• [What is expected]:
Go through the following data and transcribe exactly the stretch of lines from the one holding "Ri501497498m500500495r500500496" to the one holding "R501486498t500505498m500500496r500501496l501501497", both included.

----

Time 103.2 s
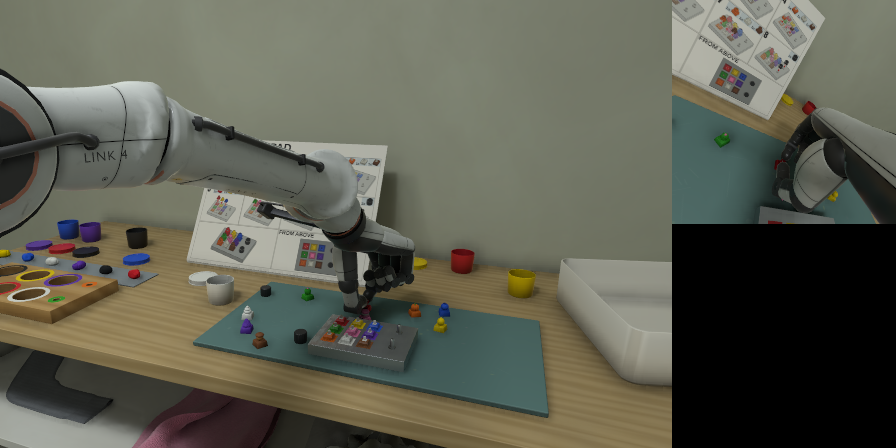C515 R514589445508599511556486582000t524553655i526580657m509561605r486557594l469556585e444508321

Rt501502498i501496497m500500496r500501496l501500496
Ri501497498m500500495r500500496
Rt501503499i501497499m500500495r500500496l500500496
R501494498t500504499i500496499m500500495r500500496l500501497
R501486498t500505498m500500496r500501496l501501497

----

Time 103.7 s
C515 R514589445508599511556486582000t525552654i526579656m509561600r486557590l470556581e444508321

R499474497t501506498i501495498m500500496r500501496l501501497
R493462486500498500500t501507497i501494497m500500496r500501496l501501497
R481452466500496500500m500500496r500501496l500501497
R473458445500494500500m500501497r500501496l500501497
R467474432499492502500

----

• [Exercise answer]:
Ri501497498m500500495r500500496
Rt501503499i501497499m500500495r500500496l500500496
R501494498t500504499i500496499m500500495r500500496l500501497
R501486498t500505498m500500496r500501496l501501497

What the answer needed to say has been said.